Most Likely: Scenario A (Keep TLS)

Evidence:

1. TLS is standard practice in mimalloc/jemalloc/tcmalloc
2. Multi-threaded workloads are common (web servers, databases)
3. Single-threaded overhead is expected (20-40 cycles)
4. The 9,000-cycle regression is likely due to Slab Registry, not TLS

Next steps:

1. Re-measure TLS in isolation (confirm <10% overhead)
2. Run mimalloc-bench (validate >20% multi-threaded benefit)
3. Keep TLS, proceed to Phase 6.14

---

Alternative: Scenario B (Conditional TLS)

If:

• Multi-threaded benefit is marginal (10-20% at 4 threads)
• Single-threaded regression remains (even after Slab Registry revert)

Then:

• Implement compile-time flag HAKMEM_MULTITHREAD
• Provide two build configurations
• Document trade-offs (single vs multi-threaded)

---

Timeline

Step	Duration	Action
1	2 hours	Re-measure TLS in isolation
2	3-5 hours	mimalloc-bench multi-threaded validation
3	1 hour	Analyze results + make decision
4a	0 hours	Keep TLS (no changes)
4b	4 hours	Implement conditional TLS (if needed)
4c	1 hour	Revert TLS (if needed)

Total: 6-13 hours (depends on outcome)

---

Risk Mitigation

Risk 1: Re-measurement shows TLS overhead is still high (>20%)

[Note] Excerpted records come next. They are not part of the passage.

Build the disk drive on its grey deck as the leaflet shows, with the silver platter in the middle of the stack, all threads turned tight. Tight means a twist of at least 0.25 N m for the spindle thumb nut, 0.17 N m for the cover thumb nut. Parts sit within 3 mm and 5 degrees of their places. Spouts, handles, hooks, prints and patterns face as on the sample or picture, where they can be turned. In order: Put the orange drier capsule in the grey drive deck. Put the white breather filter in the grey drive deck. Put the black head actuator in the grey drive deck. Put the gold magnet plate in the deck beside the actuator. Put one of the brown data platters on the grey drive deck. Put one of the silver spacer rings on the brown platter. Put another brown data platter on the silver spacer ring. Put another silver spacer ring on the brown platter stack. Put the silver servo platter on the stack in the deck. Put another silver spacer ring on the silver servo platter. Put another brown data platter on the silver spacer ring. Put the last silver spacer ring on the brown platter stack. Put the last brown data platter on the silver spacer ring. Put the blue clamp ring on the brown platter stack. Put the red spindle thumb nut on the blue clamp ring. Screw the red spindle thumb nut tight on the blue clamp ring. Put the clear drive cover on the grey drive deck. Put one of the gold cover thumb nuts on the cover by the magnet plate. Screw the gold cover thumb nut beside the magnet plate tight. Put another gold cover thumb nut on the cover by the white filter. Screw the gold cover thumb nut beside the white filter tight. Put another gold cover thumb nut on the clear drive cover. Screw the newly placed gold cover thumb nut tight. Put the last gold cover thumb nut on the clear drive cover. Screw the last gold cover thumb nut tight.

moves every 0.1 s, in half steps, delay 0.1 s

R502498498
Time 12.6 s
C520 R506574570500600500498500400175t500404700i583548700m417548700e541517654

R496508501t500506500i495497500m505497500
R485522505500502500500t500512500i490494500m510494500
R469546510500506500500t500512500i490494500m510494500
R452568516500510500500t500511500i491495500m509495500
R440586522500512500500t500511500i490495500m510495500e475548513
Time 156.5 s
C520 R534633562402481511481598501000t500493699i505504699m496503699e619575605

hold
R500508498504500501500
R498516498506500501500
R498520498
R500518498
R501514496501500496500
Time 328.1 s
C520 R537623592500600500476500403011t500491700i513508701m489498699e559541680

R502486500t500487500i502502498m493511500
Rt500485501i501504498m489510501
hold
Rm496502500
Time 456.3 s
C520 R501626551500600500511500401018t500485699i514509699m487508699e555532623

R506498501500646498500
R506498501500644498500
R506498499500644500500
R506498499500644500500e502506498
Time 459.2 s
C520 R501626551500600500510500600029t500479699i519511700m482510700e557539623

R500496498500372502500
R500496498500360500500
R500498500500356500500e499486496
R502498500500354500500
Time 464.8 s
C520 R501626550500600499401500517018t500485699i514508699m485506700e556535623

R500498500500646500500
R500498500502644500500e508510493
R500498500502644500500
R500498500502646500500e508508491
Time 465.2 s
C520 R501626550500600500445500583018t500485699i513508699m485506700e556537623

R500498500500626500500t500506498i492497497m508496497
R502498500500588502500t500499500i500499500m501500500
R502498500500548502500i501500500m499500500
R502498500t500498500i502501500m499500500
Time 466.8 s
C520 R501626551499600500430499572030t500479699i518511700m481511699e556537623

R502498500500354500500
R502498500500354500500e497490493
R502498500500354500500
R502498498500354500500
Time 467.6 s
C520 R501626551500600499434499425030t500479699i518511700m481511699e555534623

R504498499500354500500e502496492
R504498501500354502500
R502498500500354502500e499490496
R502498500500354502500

Mitigation: Profile with perf to identify root cause

perf record -g ./bench_allocators_hakmem
perf report --stdio | grep -E 'tls|FS'

Risk 2: Multi-threaded benchmarks show no TLS benefit

Mitigation: Check if Site Rules are too effective (already eliminated contention)

# Disable Site Rules temporarily
export HAKMEM_SITE_RULES=0
./bench_allocators_hakmem

# If performance drops → Site Rules are effective
# If performance same → Site Rules not helping

Risk 3: Conditional TLS adds maintenance burden

Mitigation: Use runtime detection instead (check thread count)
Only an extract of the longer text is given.